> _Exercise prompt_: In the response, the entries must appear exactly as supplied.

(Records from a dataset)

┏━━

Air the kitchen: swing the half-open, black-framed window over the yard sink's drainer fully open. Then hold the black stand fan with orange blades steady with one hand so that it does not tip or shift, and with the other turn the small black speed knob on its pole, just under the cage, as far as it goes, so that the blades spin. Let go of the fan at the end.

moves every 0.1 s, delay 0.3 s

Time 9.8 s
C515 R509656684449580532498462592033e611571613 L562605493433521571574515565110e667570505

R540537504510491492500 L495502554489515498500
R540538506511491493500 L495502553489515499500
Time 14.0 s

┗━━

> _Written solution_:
Air the kitchen: swing the half-open, black-framed window over the yard sink's drainer fully open. Then hold the black stand fan with orange blades steady with one hand so that it does not tip or shift, and with the other turn the small black speed knob on its pole, just under the cage, as far as it goes, so that the blades spin. Let go of the fan at the end.

moves every 0.1 s, delay 0.3 s

Time 9.8 s
C515 R509656684449580532498462592033e611571613 L562605493433521571574515565110e667570505

R540537504510491492500 L495502554489515498500
R540538506511491493500 L495502553489515499500
Time 14.0 s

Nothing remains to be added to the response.